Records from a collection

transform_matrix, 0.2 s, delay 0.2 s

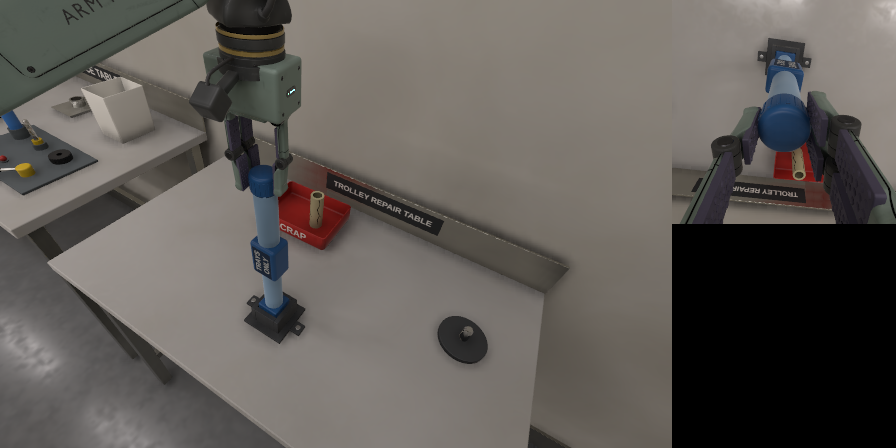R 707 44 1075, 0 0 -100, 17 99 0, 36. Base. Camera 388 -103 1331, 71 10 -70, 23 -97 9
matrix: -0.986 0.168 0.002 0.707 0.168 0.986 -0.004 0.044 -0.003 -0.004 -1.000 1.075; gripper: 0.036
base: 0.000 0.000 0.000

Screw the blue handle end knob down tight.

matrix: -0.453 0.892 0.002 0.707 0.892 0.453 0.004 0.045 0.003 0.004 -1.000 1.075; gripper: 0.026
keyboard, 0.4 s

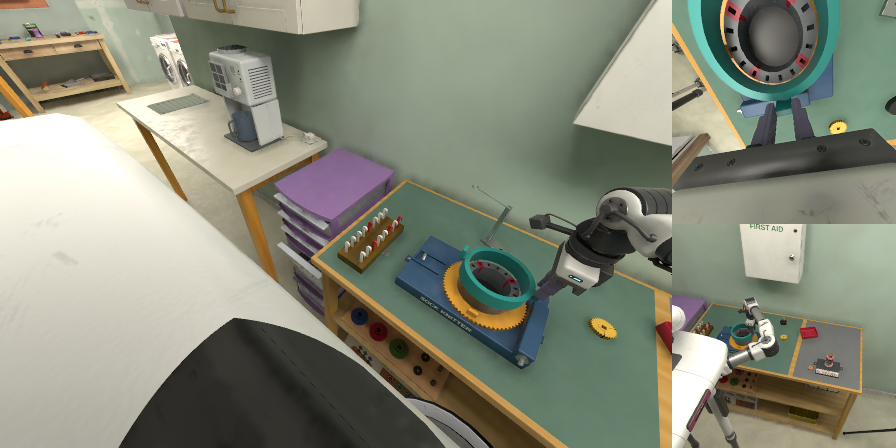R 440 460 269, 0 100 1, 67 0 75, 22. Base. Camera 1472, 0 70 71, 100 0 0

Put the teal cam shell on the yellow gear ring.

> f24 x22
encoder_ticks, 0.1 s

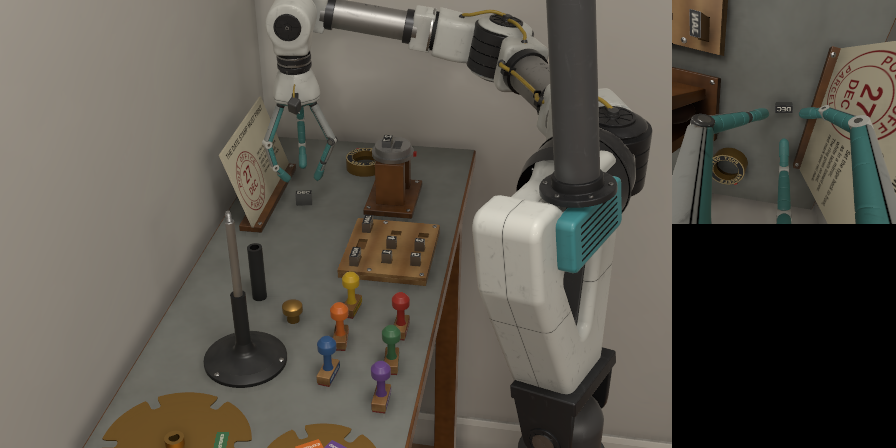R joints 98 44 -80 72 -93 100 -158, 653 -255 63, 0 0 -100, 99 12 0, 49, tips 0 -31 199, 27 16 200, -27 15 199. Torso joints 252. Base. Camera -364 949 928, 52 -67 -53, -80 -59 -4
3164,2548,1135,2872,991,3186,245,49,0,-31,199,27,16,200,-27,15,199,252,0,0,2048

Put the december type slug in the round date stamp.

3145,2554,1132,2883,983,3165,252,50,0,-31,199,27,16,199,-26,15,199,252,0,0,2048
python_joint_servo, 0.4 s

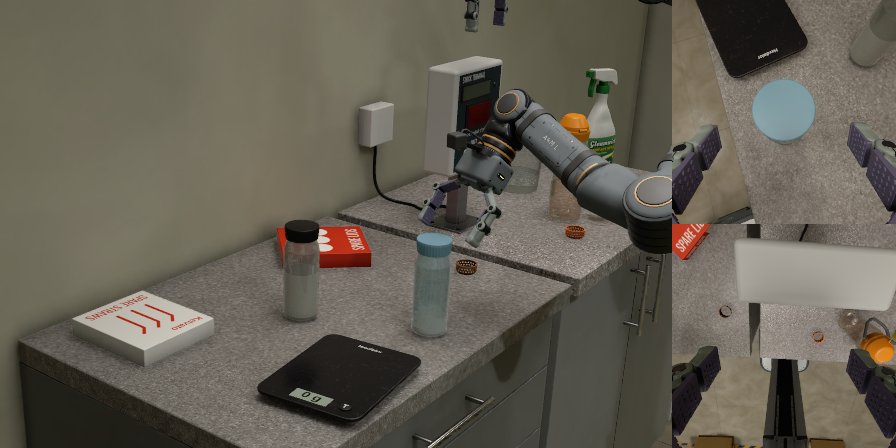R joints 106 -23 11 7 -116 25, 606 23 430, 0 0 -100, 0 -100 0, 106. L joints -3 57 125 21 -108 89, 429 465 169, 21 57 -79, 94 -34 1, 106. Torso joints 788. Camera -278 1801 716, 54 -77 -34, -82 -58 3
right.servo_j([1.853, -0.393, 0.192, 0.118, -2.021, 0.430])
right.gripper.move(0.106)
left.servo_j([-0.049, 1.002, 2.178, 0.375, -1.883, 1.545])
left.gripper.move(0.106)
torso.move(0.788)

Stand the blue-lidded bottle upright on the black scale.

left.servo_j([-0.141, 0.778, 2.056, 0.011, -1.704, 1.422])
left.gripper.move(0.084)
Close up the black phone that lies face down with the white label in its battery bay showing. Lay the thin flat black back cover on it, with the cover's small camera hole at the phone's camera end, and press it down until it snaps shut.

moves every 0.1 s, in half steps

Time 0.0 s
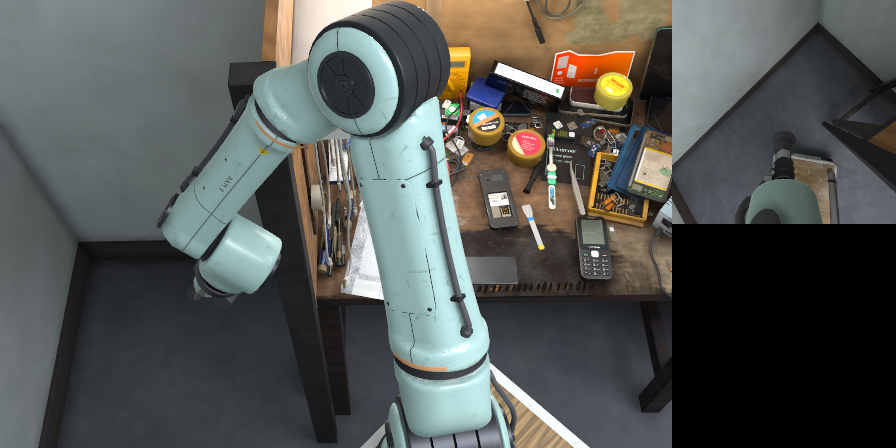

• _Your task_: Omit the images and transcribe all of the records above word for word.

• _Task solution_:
transform_matrix, 0.2 s, delay 0.2 s

R 707 44 1075, 0 0 -100, 17 99 0, 36. Base. Camera 388 -103 1331, 71 10 -70, 23 -97 9
matrix: -0.986 0.168 0.002 0.707 0.168 0.986 -0.004 0.044 -0.003 -0.004 -1.000 1.075; gripper: 0.036
base: 0.000 0.000 0.000

Screw the blue handle end knob down tight.

matrix: -0.453 0.892 0.002 0.707 0.892 0.453 0.004 0.045 0.003 0.004 -1.000 1.075; gripper: 0.026
keyboard, 0.4 s

R 440 460 269, 0 100 1, 67 0 75, 22. Base. Camera 1472, 0 70 71, 100 0 0

Put the teal cam shell on the yellow gear ring.

> f24 x22
encoder_ticks, 0.1 s

R joints 98 44 -80 72 -93 100 -158, 653 -255 63, 0 0 -100, 99 12 0, 49, tips 0 -31 199, 27 16 200, -27 15 199. Torso joints 252. Base. Camera -364 949 928, 52 -67 -53, -80 -59 -4
3164,2548,1135,2872,991,3186,245,49,0,-31,199,27,16,200,-27,15,199,252,0,0,2048

Put the december type slug in the round date stamp.

3145,2554,1132,2883,983,3165,252,50,0,-31,199,27,16,199,-26,15,199,252,0,0,2048
python_joint_servo, 0.4 s

R joints 106 -23 11 7 -116 25, 606 23 430, 0 0 -100, 0 -100 0, 106. L joints -3 57 125 21 -108 89, 429 465 169, 21 57 -79, 94 -34 1, 106. Torso joints 788. Camera -278 1801 716, 54 -77 -34, -82 -58 3
right.servo_j([1.853, -0.393, 0.192, 0.118, -2.021, 0.430])
right.gripper.move(0.106)
left.servo_j([-0.049, 1.002, 2.178, 0.375, -1.883, 1.545])
left.gripper.move(0.106)
torso.move(0.788)

Stand the blue-lidded bottle upright on the black scale.

left.servo_j([-0.141, 0.778, 2.056, 0.011, -1.704, 1.422])
left.gripper.move(0.084)
Close up the black phone that lies face down with the white label in its battery bay showing. Lay the thin flat black back cover on it, with the cover's small camera hole at the phone's camera end, and press it down until it snaps shut.

moves every 0.1 s, in half steps

Time 0.0 s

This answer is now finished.